Indigenous-led PAs and ICCAs
One of the most exciting kind of PA initiatives are those spearheaded by Indigenous groups. About 20 percent of Indigenous peoples’ lands are already within PAs, making up about 40 percent of global PAs. In Australia, Indigenous PAs constitute about 50 percent of the National Reserve System. Indigenous peoples (“traditional owners”) can decide whether to designate their lands as PAs or not, and on the kind of co-management to govern these lands.
As summarized in the Advanced Introduction to Community-based Conservation (Berkes), Canada (as elsewhere) is in the midst of developing Indigenous-led PAs, some of them very large. Still in formative stages, Tallurutiup Imanga in the Eastern Arctic covers 109,000 sq km, Canada’s largest PA. Two notable characteristics of these new PAs are joint governance and the formal involvement of Indigenous peoples as stewards.
Key Role of Local Institutions in Conservation Governance
Institutions refer to rules-in-use, following the Nobel laureate Elinor Ostrom. Community-based conservation requires active local institutions. These could be formal governmental institutions. Or more commonly, as in many ICCAs, they could be informal institutions. That does not make them any less “real” in making and enforcing rules on the commons, a point that Ostrom loved to make.
The book Making Commons Dynamic (Nayak) includes examples from many parts of the world, covering diverse types of resources. These examples provide insights regarding the processes by which lands and resources become jointly used under commons institutions and collective action (commonisation), and the circumstances under which joint use and collective action fail (decommonisation).
The pessimists often use examples of conservation failure. But it is important to know that it is also possible to build institutions for sustainability. In fact, all the cases of PA co-management in Australia, Canada and elsewhere are examples of commons institution-building toward conservation.
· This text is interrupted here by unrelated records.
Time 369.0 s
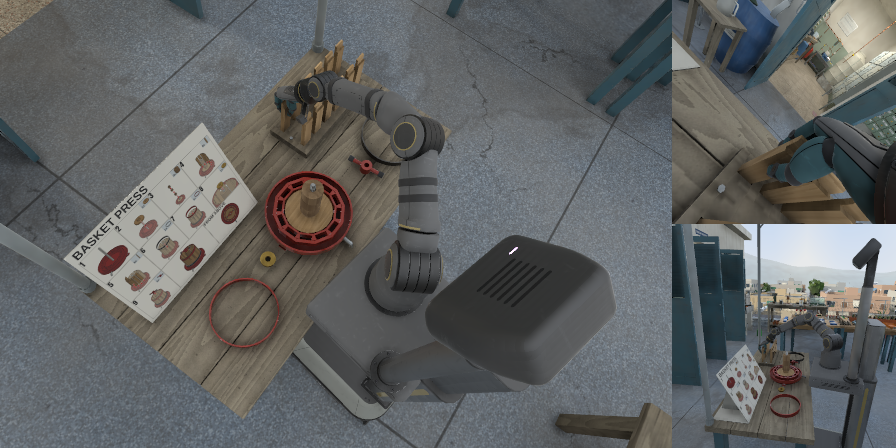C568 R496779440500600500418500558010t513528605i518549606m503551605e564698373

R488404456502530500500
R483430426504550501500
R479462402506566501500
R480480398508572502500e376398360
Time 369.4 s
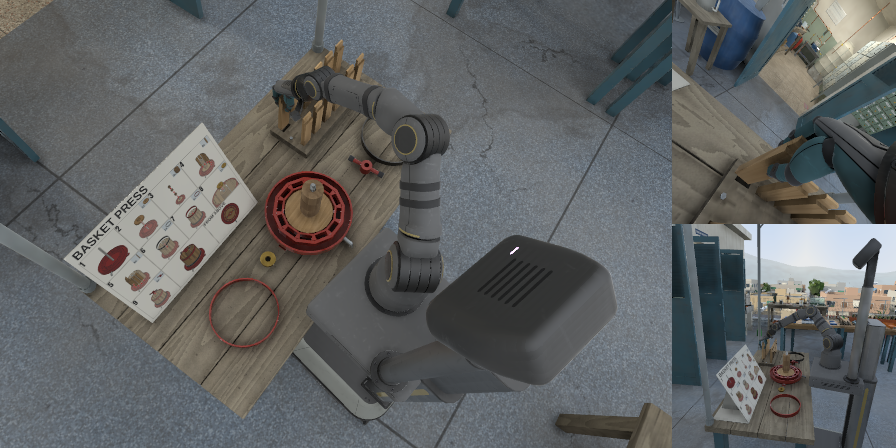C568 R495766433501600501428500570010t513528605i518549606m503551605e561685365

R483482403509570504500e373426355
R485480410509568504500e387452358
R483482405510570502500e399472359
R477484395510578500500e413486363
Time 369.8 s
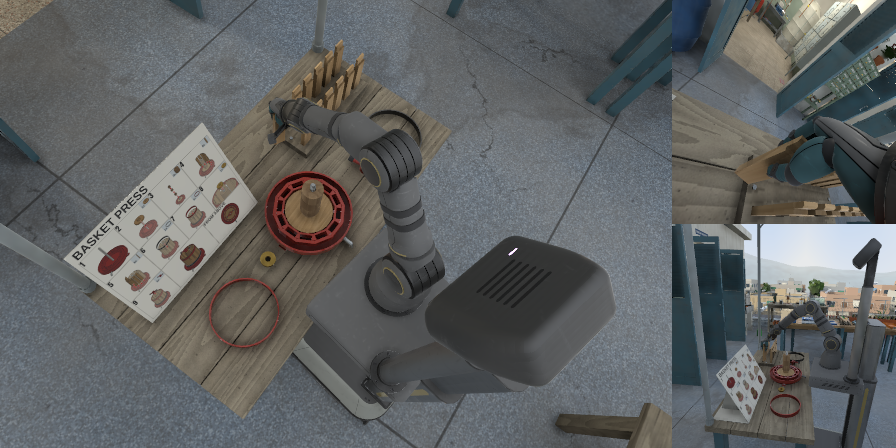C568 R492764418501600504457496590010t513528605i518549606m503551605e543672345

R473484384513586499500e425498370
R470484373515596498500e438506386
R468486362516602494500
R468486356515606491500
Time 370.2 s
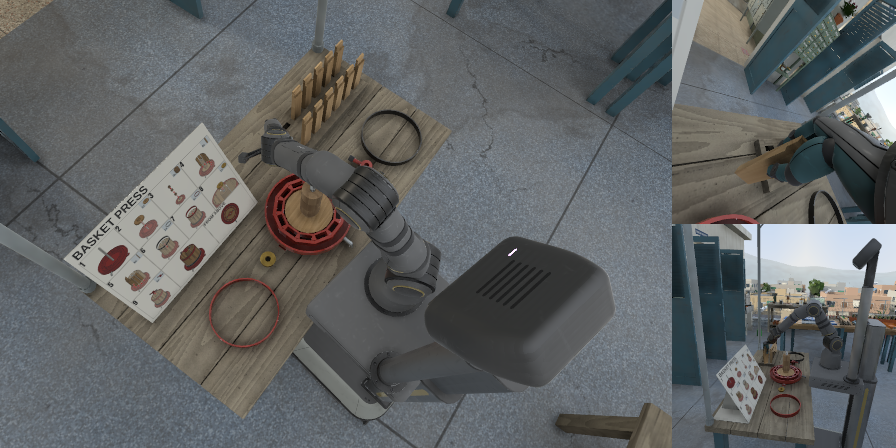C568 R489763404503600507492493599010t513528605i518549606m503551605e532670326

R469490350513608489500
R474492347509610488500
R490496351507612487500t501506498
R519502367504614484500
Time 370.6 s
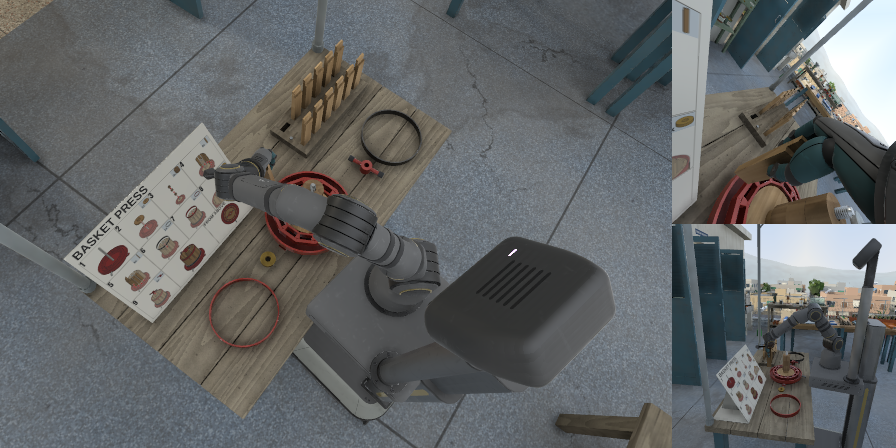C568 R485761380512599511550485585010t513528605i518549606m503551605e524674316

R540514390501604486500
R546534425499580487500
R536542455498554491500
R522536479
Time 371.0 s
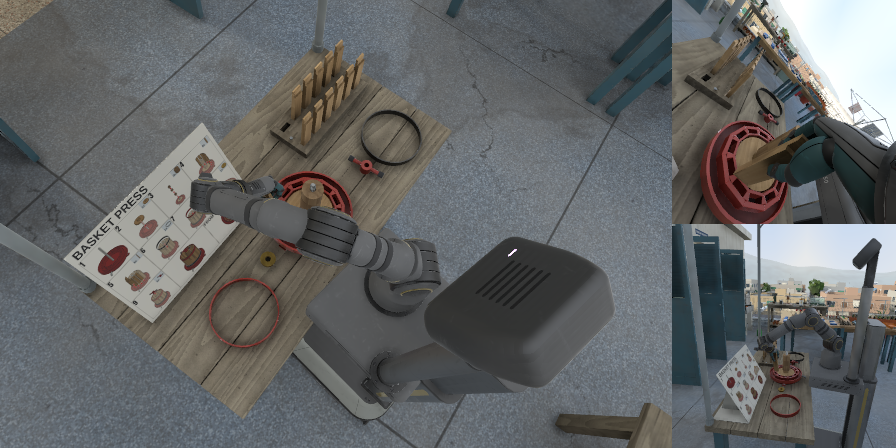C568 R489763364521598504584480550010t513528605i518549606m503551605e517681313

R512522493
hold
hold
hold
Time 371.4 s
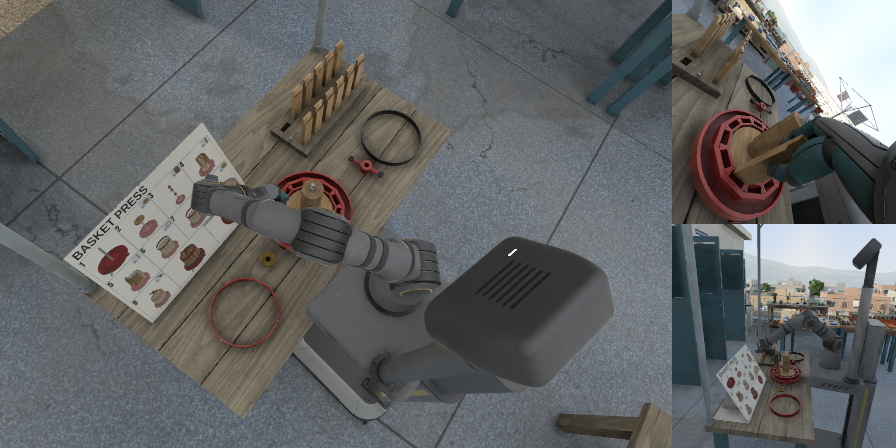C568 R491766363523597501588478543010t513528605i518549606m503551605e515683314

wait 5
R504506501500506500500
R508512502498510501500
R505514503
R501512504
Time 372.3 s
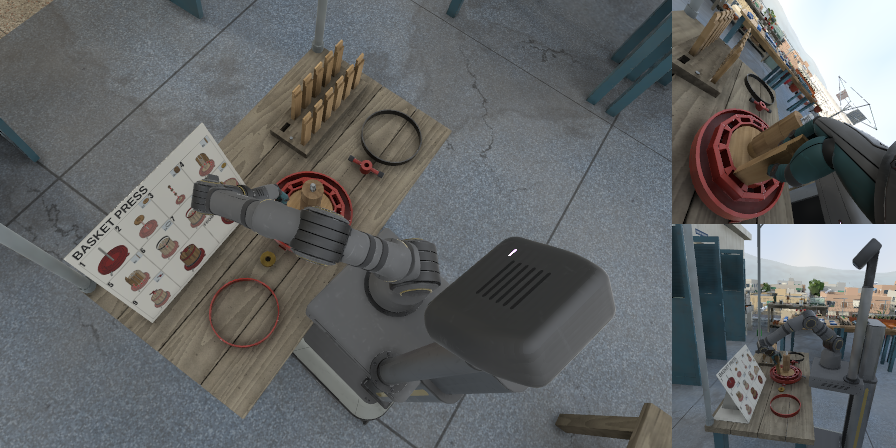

As Advanced Introduction to Community-based Conservation argues, biodiversity conservation is in the process of being transformed from biological management to interdisciplinary governance. Community-based conservation is a key ingredient of this transformation. Making Commons Dynamic reveals the tremendous potential for new commons institutions at the grassroots. Along with the IUCN publication, Communities, Conservation and Livelihoods (Charles) which was highlighted in the last Newsletter, these three books signal an emerging consensus toward a socially just, democratized kind of conservation in which communities are part of the ecosystem and possess stewardship institutions to conserve not just biological diversity but biocultural diversity.
* Dr. Fikret Berkes is Distinguished Professor Emeritus at the Natural Resources Institute, University of Manitoba, Canada. Dr. Berkes’ work deals with social-ecological resilience, commons, co-management, and local and traditional ecological knowledge. His eleven books include Advanced Introduction to Community-based Conservation (Edward Elgar, 2021) and Sacred Ecology (4 th edition, Routledge, 2018).